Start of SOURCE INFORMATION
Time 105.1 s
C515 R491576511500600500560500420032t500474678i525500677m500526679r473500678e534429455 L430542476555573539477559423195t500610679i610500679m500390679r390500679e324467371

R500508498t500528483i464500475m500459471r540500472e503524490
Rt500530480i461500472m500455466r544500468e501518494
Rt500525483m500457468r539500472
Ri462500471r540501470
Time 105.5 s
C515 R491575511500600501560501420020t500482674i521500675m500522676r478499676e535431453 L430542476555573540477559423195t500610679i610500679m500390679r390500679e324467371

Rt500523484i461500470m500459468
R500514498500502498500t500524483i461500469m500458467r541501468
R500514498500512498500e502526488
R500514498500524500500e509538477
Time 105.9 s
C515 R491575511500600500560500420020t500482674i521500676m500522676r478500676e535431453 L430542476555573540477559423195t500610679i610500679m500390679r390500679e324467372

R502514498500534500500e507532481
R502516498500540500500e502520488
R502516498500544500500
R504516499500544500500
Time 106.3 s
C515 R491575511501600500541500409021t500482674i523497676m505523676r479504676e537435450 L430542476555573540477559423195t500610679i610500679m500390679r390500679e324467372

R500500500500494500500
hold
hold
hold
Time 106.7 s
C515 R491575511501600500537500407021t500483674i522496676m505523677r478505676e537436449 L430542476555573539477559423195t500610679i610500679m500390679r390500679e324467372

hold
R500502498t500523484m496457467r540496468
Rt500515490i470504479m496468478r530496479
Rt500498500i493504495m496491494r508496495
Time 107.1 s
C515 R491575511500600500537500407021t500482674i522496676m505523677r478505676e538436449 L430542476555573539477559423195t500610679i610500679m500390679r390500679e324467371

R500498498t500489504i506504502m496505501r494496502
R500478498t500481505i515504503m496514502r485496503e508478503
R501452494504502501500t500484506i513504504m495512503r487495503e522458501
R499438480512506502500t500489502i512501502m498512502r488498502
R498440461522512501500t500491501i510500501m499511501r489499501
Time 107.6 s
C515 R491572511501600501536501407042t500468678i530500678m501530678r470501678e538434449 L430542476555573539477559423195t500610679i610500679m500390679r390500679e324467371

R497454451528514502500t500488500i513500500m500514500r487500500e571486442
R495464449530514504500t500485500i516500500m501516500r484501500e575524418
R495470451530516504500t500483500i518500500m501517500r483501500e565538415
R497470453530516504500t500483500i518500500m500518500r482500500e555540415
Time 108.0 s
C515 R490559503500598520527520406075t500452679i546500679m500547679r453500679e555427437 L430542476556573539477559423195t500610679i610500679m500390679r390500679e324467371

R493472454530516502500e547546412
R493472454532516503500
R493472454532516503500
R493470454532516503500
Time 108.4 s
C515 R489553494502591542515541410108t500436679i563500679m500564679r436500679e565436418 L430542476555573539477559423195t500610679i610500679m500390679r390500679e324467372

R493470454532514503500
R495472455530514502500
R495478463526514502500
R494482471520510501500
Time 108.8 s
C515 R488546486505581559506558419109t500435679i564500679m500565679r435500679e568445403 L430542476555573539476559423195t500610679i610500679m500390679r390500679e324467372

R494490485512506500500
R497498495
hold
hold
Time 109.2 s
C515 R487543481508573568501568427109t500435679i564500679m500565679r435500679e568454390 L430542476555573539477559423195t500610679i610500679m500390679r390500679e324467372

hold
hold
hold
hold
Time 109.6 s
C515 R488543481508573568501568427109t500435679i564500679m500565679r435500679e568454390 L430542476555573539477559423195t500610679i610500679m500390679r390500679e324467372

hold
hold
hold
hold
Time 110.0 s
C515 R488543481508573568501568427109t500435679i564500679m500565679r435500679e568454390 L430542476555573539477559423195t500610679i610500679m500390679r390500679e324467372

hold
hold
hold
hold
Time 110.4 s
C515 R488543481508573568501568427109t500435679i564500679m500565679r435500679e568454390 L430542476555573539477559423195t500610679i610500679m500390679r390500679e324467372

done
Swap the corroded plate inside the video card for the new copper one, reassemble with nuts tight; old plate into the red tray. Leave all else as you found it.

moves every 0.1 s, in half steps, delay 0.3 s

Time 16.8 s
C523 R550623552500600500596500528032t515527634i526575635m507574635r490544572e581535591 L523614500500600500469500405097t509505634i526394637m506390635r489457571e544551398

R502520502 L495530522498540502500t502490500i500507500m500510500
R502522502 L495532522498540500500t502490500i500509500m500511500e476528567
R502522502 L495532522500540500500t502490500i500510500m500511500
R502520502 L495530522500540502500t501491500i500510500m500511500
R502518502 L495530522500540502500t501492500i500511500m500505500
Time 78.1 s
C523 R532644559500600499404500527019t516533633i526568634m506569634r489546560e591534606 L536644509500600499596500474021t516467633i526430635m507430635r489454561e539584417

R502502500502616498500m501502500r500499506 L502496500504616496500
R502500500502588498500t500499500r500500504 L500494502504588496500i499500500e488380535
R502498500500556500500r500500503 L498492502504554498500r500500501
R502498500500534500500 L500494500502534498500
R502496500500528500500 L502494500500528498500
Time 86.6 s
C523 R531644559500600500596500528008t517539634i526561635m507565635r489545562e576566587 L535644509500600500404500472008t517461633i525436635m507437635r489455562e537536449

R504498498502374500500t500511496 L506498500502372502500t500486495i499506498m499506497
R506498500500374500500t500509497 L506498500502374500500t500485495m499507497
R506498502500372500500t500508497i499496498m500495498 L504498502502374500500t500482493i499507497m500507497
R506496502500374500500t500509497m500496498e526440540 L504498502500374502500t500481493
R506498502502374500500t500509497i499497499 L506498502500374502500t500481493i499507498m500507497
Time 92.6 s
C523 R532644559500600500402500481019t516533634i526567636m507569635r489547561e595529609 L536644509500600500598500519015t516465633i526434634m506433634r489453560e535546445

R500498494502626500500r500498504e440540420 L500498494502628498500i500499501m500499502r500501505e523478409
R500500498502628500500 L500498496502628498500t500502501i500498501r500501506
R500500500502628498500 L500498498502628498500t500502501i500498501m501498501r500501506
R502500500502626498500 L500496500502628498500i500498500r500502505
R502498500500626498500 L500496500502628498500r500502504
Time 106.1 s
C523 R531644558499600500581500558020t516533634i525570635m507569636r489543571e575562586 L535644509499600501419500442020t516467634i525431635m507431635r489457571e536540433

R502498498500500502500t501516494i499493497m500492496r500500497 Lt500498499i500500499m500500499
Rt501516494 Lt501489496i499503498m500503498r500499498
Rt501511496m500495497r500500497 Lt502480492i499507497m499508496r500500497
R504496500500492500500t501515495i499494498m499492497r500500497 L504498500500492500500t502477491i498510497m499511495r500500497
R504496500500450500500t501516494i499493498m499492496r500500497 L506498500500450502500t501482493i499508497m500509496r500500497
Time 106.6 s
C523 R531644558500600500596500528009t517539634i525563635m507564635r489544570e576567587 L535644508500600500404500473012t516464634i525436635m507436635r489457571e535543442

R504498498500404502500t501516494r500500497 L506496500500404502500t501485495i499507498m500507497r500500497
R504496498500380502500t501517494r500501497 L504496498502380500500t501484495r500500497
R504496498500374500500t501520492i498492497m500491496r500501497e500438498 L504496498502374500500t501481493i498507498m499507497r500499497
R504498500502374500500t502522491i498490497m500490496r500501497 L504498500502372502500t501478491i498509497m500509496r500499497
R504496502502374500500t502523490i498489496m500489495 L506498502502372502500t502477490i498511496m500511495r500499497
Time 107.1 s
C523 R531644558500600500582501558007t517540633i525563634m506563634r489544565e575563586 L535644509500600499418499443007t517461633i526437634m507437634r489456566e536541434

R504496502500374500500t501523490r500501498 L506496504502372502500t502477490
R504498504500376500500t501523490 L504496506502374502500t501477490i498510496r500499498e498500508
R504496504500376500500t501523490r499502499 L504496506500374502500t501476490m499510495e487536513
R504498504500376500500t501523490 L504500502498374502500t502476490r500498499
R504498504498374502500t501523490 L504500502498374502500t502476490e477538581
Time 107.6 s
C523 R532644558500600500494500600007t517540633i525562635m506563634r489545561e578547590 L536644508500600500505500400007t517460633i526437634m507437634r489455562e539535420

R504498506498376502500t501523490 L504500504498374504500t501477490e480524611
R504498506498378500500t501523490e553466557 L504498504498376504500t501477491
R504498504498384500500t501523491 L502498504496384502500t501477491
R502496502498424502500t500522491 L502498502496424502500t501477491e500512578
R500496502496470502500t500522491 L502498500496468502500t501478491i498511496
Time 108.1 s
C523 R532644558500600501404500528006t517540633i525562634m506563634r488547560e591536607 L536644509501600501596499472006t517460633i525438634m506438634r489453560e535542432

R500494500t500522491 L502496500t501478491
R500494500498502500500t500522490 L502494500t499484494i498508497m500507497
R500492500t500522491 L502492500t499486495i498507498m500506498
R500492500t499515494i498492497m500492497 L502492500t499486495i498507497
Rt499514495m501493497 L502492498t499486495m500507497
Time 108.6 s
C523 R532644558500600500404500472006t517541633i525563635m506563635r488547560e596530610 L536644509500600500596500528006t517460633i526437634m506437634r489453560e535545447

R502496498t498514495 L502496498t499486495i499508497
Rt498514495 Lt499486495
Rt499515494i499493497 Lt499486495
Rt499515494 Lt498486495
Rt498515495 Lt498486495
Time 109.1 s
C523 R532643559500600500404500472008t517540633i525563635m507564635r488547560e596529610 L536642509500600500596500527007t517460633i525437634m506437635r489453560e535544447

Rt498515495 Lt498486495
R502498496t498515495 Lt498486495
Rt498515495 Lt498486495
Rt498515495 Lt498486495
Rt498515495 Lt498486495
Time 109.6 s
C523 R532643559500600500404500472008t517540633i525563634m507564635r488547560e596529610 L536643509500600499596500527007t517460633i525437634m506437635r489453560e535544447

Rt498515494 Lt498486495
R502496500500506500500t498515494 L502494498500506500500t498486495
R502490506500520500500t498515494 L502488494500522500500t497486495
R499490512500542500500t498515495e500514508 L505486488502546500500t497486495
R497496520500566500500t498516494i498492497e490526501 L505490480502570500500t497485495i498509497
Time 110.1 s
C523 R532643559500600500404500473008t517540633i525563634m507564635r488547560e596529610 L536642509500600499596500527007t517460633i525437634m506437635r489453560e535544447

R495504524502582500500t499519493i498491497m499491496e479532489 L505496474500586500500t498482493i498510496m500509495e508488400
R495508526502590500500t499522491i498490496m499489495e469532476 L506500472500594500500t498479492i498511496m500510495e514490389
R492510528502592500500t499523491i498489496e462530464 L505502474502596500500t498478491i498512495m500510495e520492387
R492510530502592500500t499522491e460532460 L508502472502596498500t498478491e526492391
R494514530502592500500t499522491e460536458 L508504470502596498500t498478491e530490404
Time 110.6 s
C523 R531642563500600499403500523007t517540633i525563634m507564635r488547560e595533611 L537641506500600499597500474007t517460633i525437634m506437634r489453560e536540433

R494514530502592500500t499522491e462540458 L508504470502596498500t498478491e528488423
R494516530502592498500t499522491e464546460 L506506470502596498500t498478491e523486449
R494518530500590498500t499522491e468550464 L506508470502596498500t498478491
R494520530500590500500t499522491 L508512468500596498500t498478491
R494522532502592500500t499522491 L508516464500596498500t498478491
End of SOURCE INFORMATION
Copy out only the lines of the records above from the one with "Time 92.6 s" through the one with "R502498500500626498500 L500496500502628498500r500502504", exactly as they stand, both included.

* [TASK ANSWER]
Time 92.6 s
C523 R532644559500600500402500481019t516533634i526567636m507569635r489547561e595529609 L536644509500600500598500519015t516465633i526434634m506433634r489453560e535546445

R500498494502626500500r500498504e440540420 L500498494502628498500i500499501m500499502r500501505e523478409
R500500498502628500500 L500498496502628498500t500502501i500498501r500501506
R500500500502628498500 L500498498502628498500t500502501i500498501m501498501r500501506
R502500500502626498500 L500496500502628498500i500498500r500502505
R502498500500626498500 L500496500502628498500r500502504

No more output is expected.